The Labour party is in the High Court again on Thursday to defend its disciplinary process against a claim by a group of members, Labour Activists For Justice (LA4J) and two other members supported by the Left Legal Fighting Fund. The complainants allege that the process is unfair and therefore in breach of the party’s contract with the membership. Labour had told those affected that the EHRC’s findings did not apply to them.

The party is pursuing this case and spending their members’ money doing so, despite the EHRC (Equality and Human Rights Commission) finding the disciplinary process unfair in their report published last October and Labour’s claim that it was taking urgent steps to implement the report’s recommendations in full – and despite the party’s well-attested financial problems.

The claimants asked the party, in the light of the EHRC report, to stop disciplinary action against them until a new procedure is in place, but Labour refused.
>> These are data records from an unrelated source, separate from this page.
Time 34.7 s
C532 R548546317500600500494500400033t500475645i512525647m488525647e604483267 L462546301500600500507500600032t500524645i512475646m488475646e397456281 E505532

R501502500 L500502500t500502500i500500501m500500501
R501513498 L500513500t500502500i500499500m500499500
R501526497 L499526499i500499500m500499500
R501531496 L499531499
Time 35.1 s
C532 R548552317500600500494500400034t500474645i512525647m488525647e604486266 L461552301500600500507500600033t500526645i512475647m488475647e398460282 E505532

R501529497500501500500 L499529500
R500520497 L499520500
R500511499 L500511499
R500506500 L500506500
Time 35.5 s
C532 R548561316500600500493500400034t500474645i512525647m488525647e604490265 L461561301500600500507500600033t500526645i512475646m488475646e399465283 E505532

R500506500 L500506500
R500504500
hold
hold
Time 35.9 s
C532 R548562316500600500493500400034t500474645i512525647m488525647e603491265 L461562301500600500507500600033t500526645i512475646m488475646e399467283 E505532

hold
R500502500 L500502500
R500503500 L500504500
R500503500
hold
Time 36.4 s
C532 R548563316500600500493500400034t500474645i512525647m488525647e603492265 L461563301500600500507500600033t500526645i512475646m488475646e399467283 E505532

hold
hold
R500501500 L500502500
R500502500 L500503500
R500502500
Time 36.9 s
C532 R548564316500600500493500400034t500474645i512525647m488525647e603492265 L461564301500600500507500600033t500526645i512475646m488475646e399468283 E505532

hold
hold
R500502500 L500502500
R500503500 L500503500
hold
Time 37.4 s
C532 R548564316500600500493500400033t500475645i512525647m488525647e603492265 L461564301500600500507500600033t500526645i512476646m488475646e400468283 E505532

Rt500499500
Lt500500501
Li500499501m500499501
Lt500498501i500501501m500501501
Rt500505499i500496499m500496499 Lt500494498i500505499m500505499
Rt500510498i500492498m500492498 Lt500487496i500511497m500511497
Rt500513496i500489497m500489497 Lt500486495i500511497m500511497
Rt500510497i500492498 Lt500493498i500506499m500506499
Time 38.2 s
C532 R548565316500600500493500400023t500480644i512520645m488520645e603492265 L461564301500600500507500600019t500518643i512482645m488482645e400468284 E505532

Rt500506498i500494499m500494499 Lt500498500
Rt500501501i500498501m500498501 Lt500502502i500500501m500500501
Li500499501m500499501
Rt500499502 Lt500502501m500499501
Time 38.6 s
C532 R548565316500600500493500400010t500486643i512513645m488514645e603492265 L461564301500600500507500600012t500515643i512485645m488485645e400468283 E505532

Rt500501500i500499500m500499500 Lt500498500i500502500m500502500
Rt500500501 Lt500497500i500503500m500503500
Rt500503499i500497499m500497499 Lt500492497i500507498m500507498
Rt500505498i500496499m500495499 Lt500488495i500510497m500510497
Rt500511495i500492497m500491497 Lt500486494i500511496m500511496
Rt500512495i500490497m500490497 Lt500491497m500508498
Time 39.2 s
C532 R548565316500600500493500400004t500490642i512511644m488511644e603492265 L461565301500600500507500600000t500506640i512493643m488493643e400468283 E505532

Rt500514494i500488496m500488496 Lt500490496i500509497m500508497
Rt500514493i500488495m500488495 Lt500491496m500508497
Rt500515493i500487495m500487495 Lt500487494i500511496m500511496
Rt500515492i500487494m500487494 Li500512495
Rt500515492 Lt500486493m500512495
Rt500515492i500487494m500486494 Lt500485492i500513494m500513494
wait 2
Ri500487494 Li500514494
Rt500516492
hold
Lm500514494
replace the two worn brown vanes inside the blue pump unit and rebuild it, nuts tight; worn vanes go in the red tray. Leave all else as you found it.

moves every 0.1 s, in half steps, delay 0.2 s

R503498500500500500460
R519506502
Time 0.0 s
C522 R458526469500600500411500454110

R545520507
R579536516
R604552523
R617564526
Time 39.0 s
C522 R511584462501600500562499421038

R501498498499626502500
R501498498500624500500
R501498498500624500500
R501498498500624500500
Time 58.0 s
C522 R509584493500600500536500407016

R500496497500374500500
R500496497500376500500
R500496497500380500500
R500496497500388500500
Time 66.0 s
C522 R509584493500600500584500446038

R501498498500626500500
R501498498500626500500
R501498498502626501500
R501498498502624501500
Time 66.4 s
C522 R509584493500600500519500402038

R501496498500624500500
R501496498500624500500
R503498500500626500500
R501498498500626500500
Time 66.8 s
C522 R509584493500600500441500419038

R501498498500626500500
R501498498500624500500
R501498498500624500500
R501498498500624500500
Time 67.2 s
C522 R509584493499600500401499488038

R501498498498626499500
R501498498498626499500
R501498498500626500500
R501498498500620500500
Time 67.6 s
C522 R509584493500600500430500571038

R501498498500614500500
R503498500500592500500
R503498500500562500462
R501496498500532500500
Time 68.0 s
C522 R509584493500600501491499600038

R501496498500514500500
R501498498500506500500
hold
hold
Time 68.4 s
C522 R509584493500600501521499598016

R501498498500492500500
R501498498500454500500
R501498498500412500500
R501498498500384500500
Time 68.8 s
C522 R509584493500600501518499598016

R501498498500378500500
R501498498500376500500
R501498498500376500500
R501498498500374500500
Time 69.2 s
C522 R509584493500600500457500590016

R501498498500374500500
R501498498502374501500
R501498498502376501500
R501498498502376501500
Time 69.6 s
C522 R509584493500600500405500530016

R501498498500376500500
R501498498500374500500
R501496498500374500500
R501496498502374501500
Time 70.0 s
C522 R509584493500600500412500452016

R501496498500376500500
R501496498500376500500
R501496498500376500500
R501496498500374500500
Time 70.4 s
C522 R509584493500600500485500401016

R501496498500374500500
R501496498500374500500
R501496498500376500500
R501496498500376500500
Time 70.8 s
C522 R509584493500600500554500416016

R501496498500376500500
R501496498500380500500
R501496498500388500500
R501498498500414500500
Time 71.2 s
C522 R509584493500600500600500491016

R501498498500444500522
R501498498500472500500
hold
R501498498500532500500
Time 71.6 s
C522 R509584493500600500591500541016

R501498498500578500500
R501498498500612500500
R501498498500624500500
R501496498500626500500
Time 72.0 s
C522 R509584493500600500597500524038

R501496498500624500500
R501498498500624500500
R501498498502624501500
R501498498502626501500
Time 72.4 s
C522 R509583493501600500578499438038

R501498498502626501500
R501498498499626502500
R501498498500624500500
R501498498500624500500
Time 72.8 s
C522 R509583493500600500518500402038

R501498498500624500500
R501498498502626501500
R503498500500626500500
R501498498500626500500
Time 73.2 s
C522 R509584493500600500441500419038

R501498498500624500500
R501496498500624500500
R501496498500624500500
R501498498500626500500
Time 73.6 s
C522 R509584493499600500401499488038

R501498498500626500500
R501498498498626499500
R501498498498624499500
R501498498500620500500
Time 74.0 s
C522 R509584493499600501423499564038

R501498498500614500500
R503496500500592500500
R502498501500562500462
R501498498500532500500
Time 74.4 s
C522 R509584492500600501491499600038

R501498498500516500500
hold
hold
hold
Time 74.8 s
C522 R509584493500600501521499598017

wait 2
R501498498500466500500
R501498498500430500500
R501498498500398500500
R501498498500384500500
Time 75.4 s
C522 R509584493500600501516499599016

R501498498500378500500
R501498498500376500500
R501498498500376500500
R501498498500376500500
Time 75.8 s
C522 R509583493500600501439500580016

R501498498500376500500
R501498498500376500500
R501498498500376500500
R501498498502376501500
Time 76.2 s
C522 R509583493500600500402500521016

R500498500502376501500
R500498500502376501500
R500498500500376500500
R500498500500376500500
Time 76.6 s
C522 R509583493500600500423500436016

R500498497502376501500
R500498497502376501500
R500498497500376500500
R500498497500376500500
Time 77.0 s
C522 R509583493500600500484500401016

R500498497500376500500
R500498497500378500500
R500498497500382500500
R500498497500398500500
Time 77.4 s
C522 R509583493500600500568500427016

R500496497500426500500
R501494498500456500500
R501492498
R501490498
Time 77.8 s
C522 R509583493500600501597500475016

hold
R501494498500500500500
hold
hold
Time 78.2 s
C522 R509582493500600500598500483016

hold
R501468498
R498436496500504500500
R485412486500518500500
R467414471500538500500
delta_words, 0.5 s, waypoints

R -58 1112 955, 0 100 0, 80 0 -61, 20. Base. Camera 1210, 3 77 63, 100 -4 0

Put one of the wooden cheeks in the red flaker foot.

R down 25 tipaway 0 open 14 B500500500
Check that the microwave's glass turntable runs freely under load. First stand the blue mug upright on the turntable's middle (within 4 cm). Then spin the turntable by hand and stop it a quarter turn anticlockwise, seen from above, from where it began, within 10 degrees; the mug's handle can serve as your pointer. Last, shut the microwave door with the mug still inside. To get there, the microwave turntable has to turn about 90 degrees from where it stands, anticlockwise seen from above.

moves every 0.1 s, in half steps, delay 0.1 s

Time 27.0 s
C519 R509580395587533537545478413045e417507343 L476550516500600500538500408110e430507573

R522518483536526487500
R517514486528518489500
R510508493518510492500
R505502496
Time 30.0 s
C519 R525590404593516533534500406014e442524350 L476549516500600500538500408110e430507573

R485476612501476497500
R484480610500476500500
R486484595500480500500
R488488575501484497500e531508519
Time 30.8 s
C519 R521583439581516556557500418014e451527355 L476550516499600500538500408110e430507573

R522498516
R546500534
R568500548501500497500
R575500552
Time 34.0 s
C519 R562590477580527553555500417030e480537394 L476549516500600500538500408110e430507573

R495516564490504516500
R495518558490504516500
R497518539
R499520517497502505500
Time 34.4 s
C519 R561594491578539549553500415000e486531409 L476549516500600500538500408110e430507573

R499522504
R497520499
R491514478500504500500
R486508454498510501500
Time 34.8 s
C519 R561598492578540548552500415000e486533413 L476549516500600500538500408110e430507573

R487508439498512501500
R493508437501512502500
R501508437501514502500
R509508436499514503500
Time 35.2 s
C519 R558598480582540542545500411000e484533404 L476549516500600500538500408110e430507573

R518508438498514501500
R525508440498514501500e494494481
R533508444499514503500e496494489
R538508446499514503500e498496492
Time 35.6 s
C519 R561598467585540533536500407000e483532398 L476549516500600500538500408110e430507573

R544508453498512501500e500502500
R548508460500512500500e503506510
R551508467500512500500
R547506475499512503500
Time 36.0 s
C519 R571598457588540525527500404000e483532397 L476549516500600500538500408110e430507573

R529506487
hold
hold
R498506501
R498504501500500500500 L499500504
The Claimants, who include three Jews, were all accused of antisemitic conduct and are seeking to be tried by a
fair process. All vociferously deny the party’s allegations.

At a case management hearing in the High Court in February – which Labour lost – it was revealed that the party was using a secret – unpublished – code to judge antisemitism complaints. Around a month later Labour published it on its website.

Publication of the code makes it much easier for any accused person to render a defence and the members of the group whose cases were still in process sent in new defences, of which the results are not yet known.

Those who had already been sanctioned included Diana Neslen, an 81-year-old Orthodox synagogue member. Neslen and others ask if they could reopen their cases. Labour refused.

Neslen said:

Not only is it bad enough that the party used a secret Code of Conduct to judge us, but in my case this was compounded by their refusal to consider the defence I mounted, once I knew about the code they used.

Then there is the scandal of the two hundred or so members, thirty or more of them Jews, who have already been judged and sanctioned. Will they get their cases reviewed? An accusation of antisemitism is a terrible thing to bear, and I hope, if we win, that the Party will have to reopen all the cases they
have sanctioned since 2018.’

The group also claims that the party’s confidentiality requirement – accused members may not tell anyone other than their GP or the Samaritans about Labour’s charges against them or even that the case exists, on pain of further disciplinary action – is draconian and unfair. The party denies this, citing as evidence that the claimants were able to go to lawyers to get advice. The group says it did so mindful of the risk of Labour taking the threatened further action against its members.